— Оданго, — он повернулся к ней и серьёзно заглянул в глаза, — я понимаю, ты очень испугана и ошарашена. Не понимаешь, что произошло и как это вообще возможно. Но, пожалуйста, не смотри на меня так, словно я кого-то убил. Пожалуйста.
Говоря всё это, Мамору прекрасно понимал, что она, возможно, не сможет простить его. За то, что разрушил её сказку и разоблачил образ идеального парня, о котором она всегда мечтала. Уничтожил веру в его лучшие качества и предстал не в презентабельном свете. Он в самом деле не хотел этого. Но случившегося не изменишь.
Сжав зубы, Усаги молча смотрела на Мамору, переваривая его слова. Ей всё казалось таким нереальным, фантастическим и зыбким. Может, она и впрямь спала? Но когда Усаги уже в двадцатый раз незаметно ущипнула себя за руку и Мамору не исчез, она с опаской позволила себе думать, что это в самом деле было реальностью.
— Это я во всём виновата, — прошептала Усаги.

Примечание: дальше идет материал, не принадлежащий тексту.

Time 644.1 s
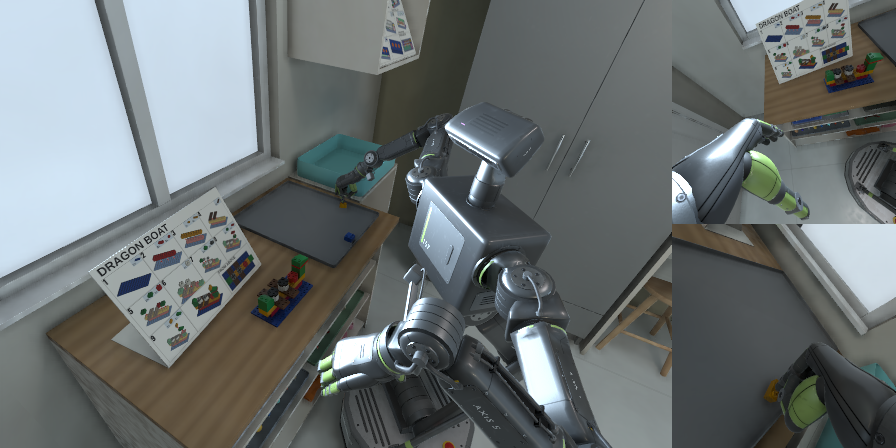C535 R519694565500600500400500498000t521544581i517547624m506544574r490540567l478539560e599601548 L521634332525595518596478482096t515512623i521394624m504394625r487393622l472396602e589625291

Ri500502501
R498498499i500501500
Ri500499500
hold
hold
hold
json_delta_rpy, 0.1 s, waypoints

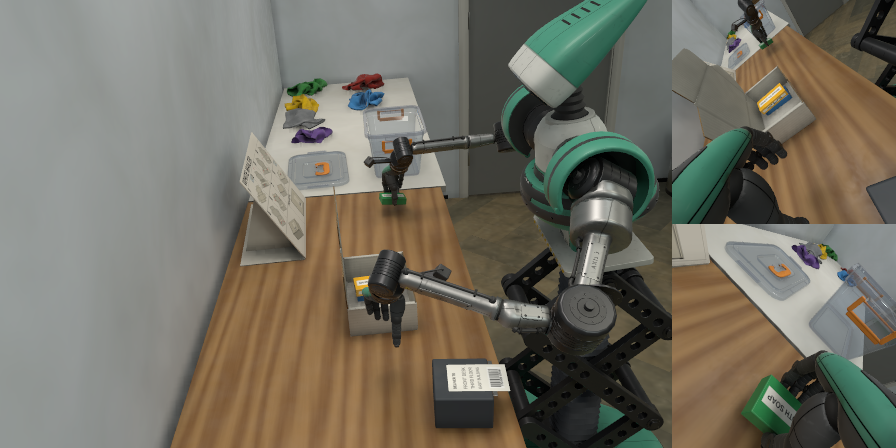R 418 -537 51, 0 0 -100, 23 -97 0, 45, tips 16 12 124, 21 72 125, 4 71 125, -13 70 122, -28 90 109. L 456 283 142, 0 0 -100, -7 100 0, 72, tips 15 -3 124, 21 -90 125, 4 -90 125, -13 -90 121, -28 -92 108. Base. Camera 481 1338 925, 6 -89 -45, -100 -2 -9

Как же глупо было с её стороны: Оданго снова показала себя дурочкой и идиоткой перед Мамору, испугавшись какой-то псины и забежав в чужую квартиру без разрешения. Ну и пусть, что у неё были ключи, самой сути это не меняло. Теперь, всякий раз оказавшись перед глазами Такседо, Сейлор Мун будет ужасно стыдно. Хоть он и не знал, что это та самая Цукино и Оданго, но… Лично сама Усаги будет сгорать от стыда, это уж точно.
Мамору покачал головой:
— Почему это сразу? Я тоже виноват не меньше. Надо было трансформироваться на балконе, чтобы меньше пугать тебя.
— Это не… Не то, — Усаги поджала губы.
Глядя на такого необычайно сконфуженного сложившейся ситуацией Мамору, она вдруг вздрогнула. Усаги по уши была влюблена в Такседо Маска за его замечательные качества: и спасал её каждый раз, и поддерживал постоянно, да и статен был — тут не поспоришь. И голос красивый — словно бархатный; она всякий раз тонула в нём, когда после битвы Такседо сдержанно хвалил её, однако, улыбаясь. Но если Такседо Маск — это тот самый противный мальчишка, а при этом Усаги любила в первого, то… Всё это время она была влюблена в Мамору?!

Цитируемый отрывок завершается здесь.